This Banyan Is Just Too Heavy


This Banyan Is Just Too Heavy

If I had eight hours to chop down a tree, I’d spend six sharpening my axe- Abraham Lincoln

Governor Raghuram Rajan of the RBI cannot seem to resist efforts to enlarge his essentially regulatory role. He aspires to be nothing less than a policy-setter for the Modi Government.

Some of his prescriptions, however, are palatable enough. He calls for more tax sops for the middle class to boost the saving’s rate. He also points out that the tax concessions, given in the past, were not indexed for inflation, and have quickly proved to be inadequate. This is equally true of the tax rates, which are absolute, except for exemptions.

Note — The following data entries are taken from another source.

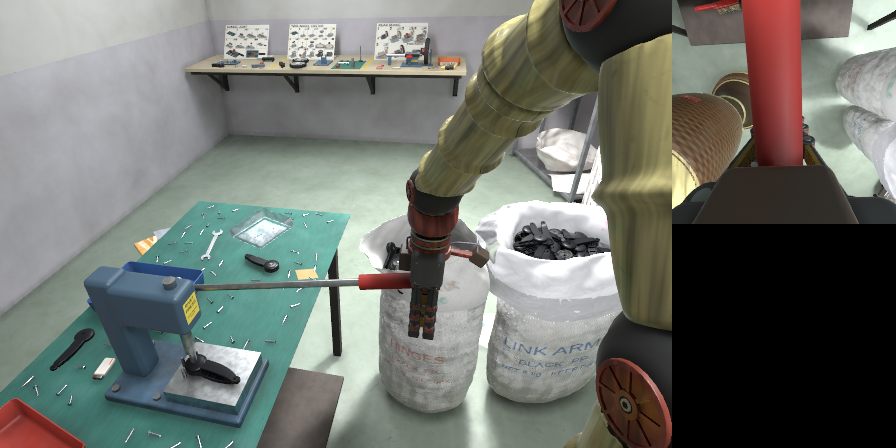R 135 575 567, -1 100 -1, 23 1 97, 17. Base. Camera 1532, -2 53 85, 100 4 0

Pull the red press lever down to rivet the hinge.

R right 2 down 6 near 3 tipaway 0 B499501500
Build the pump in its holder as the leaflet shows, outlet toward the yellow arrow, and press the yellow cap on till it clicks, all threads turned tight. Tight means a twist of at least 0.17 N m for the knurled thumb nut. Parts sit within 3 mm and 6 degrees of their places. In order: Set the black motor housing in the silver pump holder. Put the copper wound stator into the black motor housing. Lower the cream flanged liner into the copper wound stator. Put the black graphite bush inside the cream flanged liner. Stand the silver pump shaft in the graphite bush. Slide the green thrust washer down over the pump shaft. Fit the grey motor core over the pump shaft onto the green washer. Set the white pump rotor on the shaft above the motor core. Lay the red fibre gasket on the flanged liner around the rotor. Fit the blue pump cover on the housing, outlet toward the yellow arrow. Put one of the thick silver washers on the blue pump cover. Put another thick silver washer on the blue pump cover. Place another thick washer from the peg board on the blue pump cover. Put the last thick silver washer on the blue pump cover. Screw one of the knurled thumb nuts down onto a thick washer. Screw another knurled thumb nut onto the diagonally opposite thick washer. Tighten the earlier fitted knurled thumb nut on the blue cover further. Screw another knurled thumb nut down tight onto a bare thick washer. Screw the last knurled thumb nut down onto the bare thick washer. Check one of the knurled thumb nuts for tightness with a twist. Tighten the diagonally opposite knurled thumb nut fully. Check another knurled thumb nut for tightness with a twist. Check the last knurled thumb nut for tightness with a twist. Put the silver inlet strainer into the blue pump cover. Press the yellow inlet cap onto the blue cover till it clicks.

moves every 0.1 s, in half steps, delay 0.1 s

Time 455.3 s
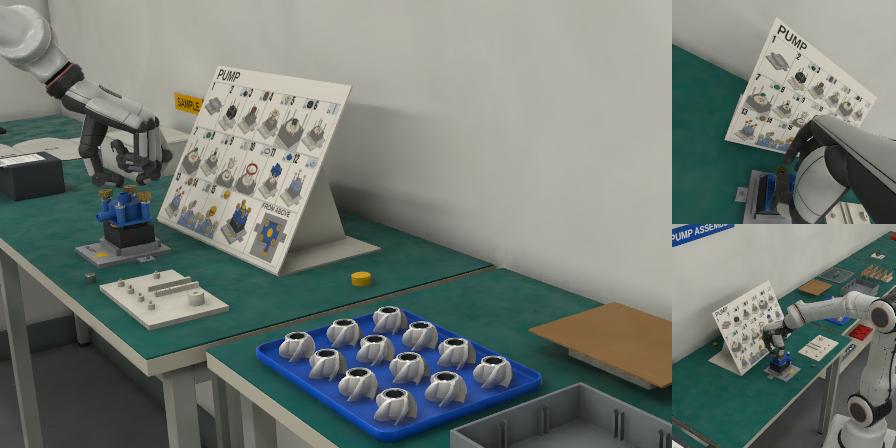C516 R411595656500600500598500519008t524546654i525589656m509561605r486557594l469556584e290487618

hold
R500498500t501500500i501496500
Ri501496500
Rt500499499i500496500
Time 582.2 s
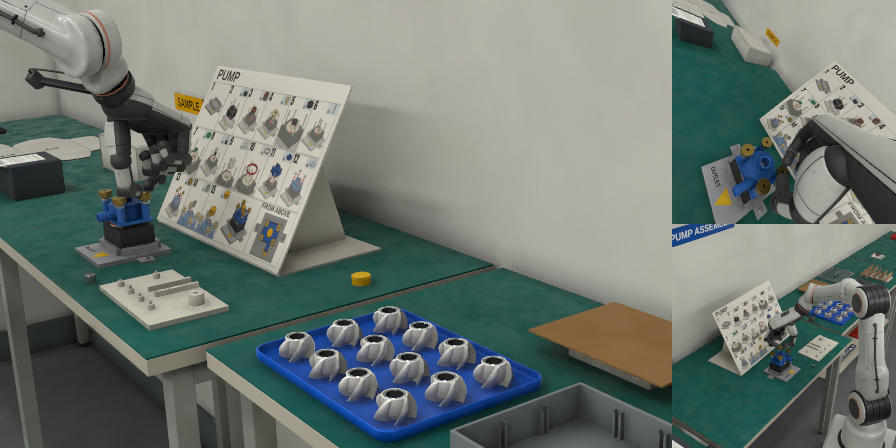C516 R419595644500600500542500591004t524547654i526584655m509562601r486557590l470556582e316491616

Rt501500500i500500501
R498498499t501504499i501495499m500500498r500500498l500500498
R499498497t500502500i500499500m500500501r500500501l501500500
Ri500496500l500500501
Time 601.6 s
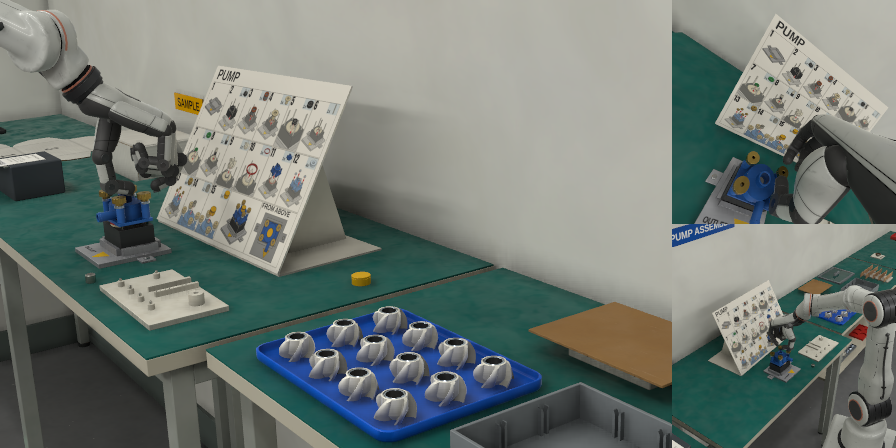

Rajan advises the Modi Government to remember that the ‘Make in India’ campaign cannot take off without infrastructure and taxation reliefs. Rajan is right; even if he chooses to state the obvious. He cautions the Government against adopting a China style export oriented campaign. But this is not the Prime Minister’s emphasis. Modi  hopes a proportion of what is made here, if it is state-of-the art, and not the sorry ‘import substitution’ effort alluded to by the RBI Governor, will surely be exported. This is by way of an additional benefit to the country, not a primary objective. Of course, with the West being in the doldrums currently, they may not prove be the actual export markets at all.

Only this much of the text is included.